Nada te prepara realmente para el momento en que estás frente a las Cataratas de Iguazú. El rugido del agua cayendo con fuerza, la bruma que te envuelve y esa sensación casi abrumadora de estar ante algo tan inmenso, es difícil explicar con palabras, pero fácil de recordar para siempre.
Este espectáculo natural, con más de 270 saltos rodeados de selva atlántica, es una experiencia total. Desde el lado brasileño, los senderos y pasarelas te llevan de frente a la acción, permitiéndote ver las cataratas en todo su esplendor. El gran momento llega en la Garganta del Diablo, una caída brutal a la que puedes llegar caminando por las pasarelas suspendidas sobre el agua, toda una experiencia.
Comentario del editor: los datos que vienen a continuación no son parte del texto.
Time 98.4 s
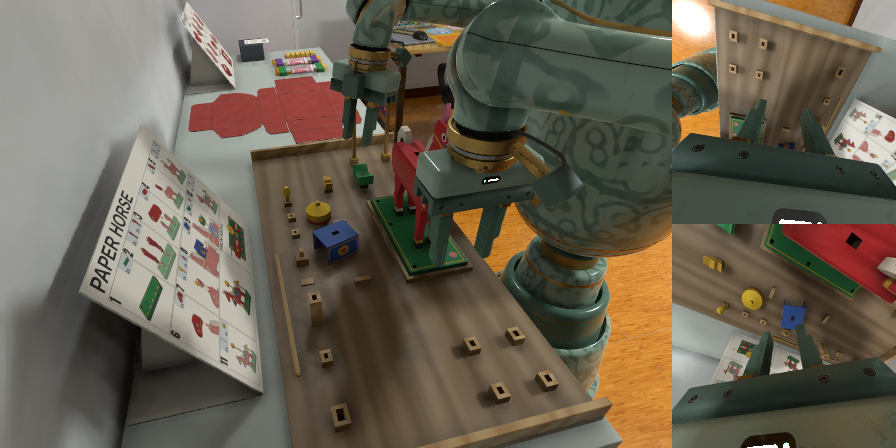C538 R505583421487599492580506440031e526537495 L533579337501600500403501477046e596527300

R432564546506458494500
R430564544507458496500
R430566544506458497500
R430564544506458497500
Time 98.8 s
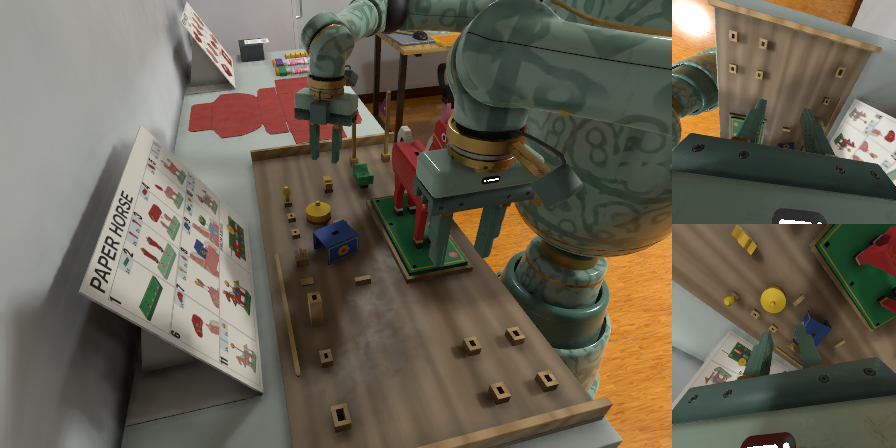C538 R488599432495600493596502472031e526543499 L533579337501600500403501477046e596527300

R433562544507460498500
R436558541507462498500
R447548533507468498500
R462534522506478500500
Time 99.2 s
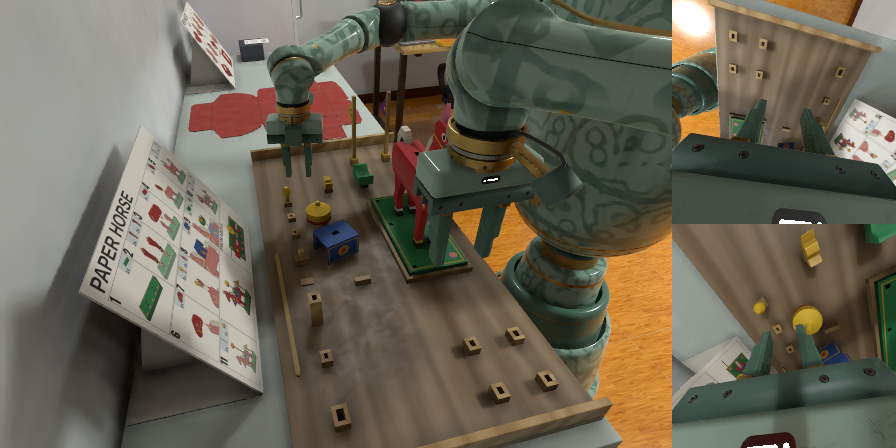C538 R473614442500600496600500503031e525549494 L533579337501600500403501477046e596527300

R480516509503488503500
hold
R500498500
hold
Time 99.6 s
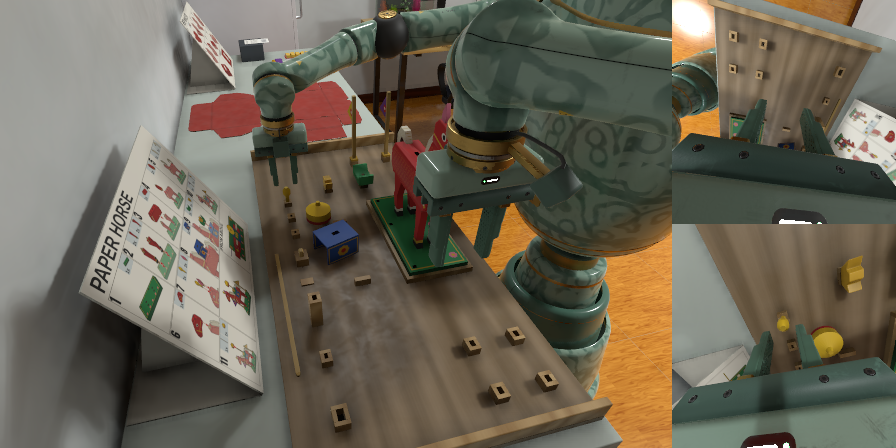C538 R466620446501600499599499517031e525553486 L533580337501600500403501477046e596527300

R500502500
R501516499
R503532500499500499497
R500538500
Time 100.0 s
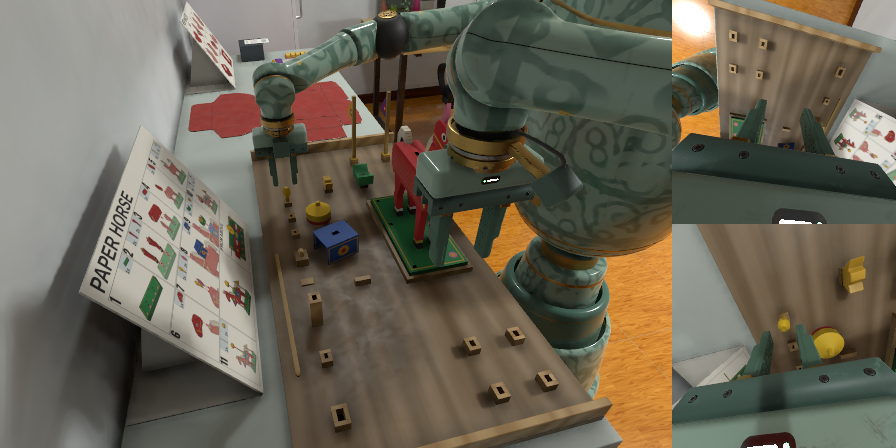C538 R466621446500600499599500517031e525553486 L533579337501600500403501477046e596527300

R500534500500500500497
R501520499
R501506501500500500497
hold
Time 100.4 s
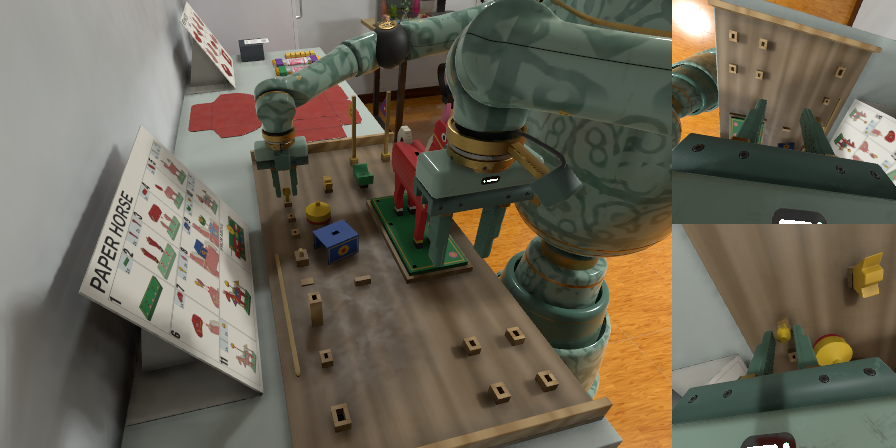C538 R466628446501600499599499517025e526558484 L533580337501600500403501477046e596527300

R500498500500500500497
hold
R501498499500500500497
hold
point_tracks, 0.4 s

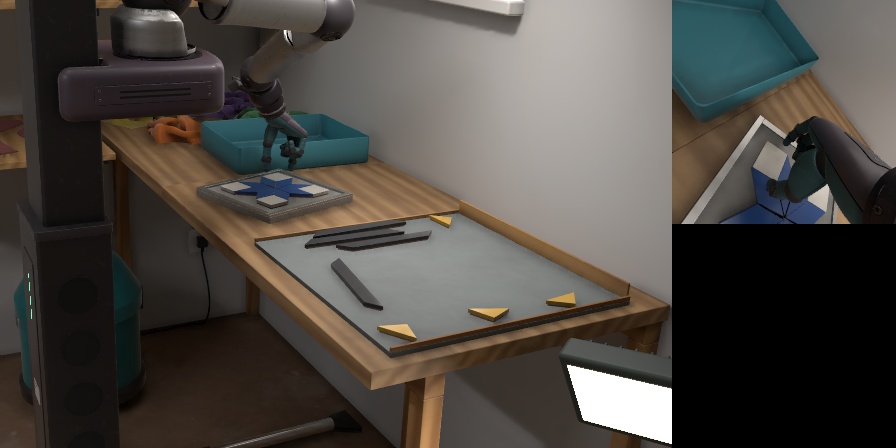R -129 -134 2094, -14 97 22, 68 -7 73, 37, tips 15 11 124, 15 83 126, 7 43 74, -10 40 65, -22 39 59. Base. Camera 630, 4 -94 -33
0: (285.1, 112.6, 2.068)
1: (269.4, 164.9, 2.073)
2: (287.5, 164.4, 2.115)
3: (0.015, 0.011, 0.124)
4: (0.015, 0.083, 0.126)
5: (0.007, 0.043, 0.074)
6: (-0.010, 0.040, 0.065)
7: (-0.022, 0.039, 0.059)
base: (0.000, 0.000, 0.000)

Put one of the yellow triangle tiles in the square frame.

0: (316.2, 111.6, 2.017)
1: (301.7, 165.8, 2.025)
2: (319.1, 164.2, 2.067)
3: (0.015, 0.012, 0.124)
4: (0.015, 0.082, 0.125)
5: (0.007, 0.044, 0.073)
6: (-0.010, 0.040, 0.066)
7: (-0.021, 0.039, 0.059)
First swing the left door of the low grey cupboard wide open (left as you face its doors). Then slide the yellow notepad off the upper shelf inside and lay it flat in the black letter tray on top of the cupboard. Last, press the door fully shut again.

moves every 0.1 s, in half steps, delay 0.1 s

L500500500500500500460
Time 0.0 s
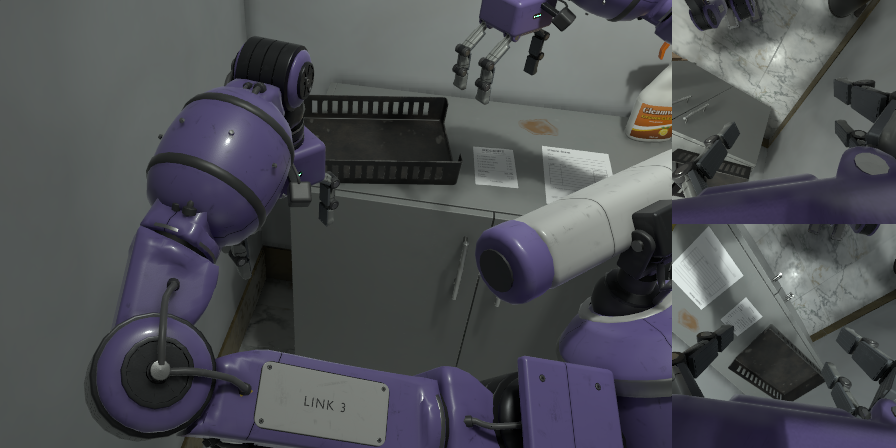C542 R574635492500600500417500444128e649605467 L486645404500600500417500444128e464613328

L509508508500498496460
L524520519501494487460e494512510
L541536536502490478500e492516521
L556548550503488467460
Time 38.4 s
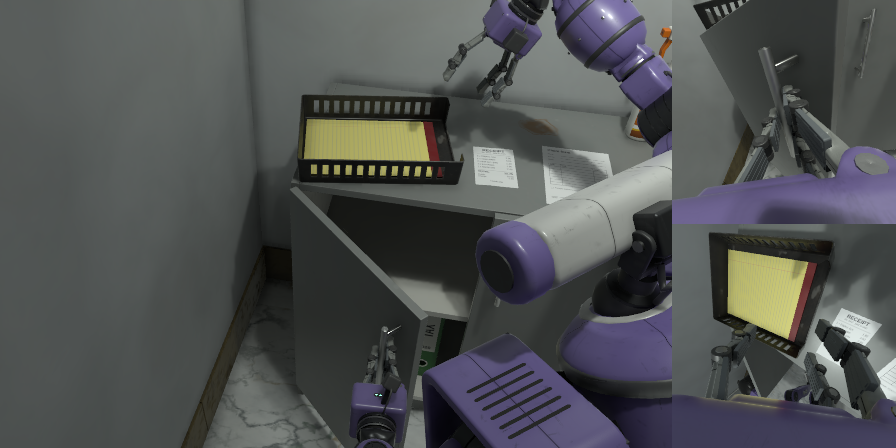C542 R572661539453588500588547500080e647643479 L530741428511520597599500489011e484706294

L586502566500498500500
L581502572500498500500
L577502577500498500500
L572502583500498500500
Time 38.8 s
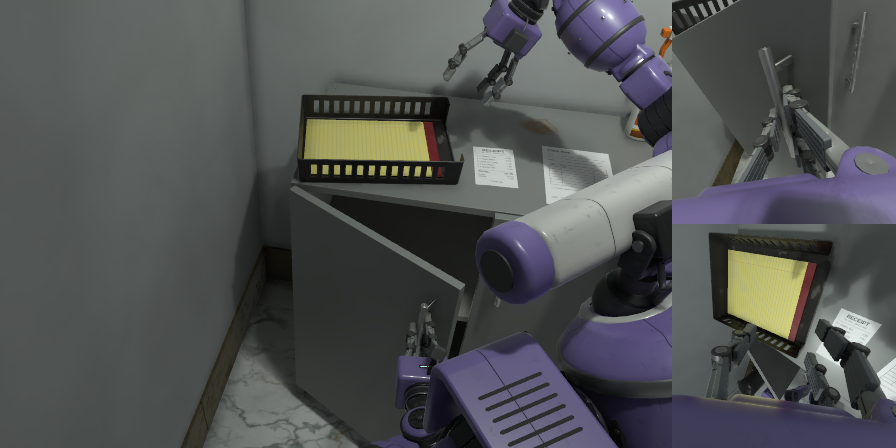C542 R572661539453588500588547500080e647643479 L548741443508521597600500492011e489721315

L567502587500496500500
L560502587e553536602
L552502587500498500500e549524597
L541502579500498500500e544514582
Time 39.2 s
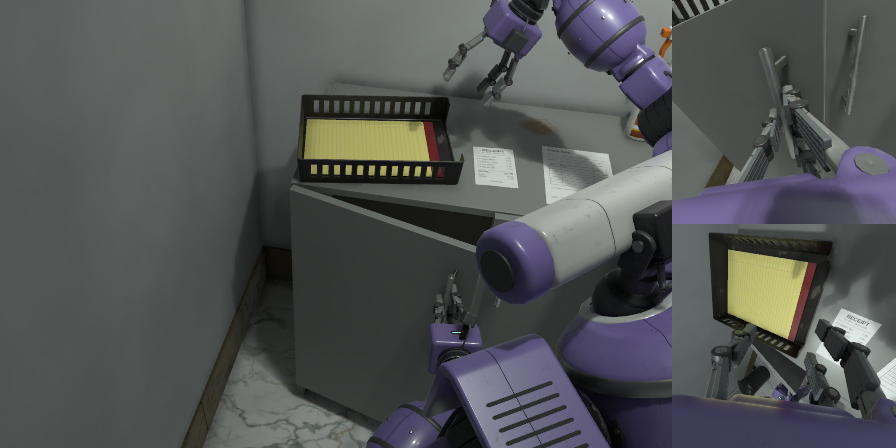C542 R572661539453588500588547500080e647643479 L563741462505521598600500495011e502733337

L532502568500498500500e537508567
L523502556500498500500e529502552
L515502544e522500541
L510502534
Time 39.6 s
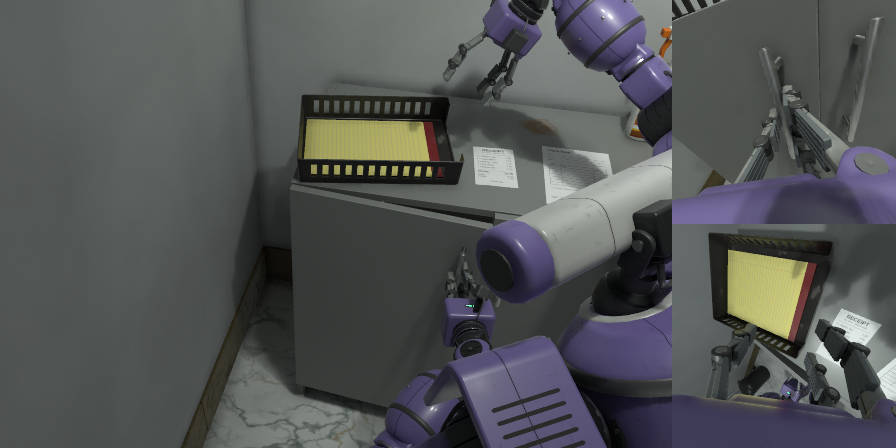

Si buscas algo más de emoción, los paseos en lancha te acercan tanto que saldrás empapado y con la adrenalina a tope. Pero si lo tuyo es ver todo desde arriba, los vuelos panorámicos en helicóptero (solo del lado brasileño) ofrecen vistas que parecen sacadas de un documental.
Más allá del impacto visual, lo que impacta de Iguazú es esa conexión pura con la naturaleza, recordatorio de que todavía existen lugares donde la fuerza del mundo natural te deja sin palabras. Y para cerrar el combo, la ciudad de Foz do Iguaçu para completar la experiencia, buenos hoteles, diferentes propuestas gastronómicas, excursiones para todos los gustos y esa energía especial de las ciudades fronterizas.
A pocos minutos de las cataratas se encuentra el Parque das Aves, este lugar ofrece una experiencia íntima con la fauna local e incluso tropical. Este lugar cuenta con 16 hectáreas de selva nativa y alberga unas 1.500 aves de 140 especies diferentes, entre las que podrás encontrar tucanes, guacamayos, flamencos e incluso mariposas y reptiles.
Dentro de este ecosistema los animales descansan y vuelan libremente mientras convives con ellos en espacios preparados para que puedas acercarte, tocar y aprender sobre la conservación de estas especies amenazadas. Un plan perfecto si te apasiona la biodiversidad.
Curitiba es una de esas ciudades que te sorprenden sin hacer mucho ruido. La capital de Paraná es moderna, organizada y llena de vida, así como un ejemplo de urbanismo sostenible. Pasear por sus calles es fácil y agradable, gracias a un transporte público eficiente y una gran cantidad de áreas verdes. Algunos de los lugares más destacados son el Jardín Botánico, con su invernadero de vidrio rodeado de jardines impecables y el Museo Oscar Niemeyer, una joya arquitectónica por fuera y por dentro.
La ciudad también es perfecta para quienes disfrutan de caminar, especialmente por el Parque Tanguá, el Bosque Alemão o el Parque Barigüi pues ofrecen paisajes urbanos con naturaleza, historia y hasta carpinchos sueltos.
No podemos dejar de mencionar la gastronomía de Curitiba que mezcla lo mejor de la cocina brasileña con influencias europeas, lo que se traduce en mercados vibrantes, restaurantes para todos los gustos y una fuerte identidad gastronómica.
Además, es un polo de turismo MICE pues cuenta con buena infraestructura hotelera y cultural. Ya sea para una escapada urbana, un viaje de trabajo o como punto de partida para explorar Paraná, Curitiba te da la bienvenida con equilibrio, sabor y mucho verde.
Paraná es un lugar donde cada tramo tiene personalidad, así que si estás pensando en un viaje que combine naturaleza salvaje, cultura, comodidad y sabor, este destino te espera para mostrarte lo mejor del sur brasileño.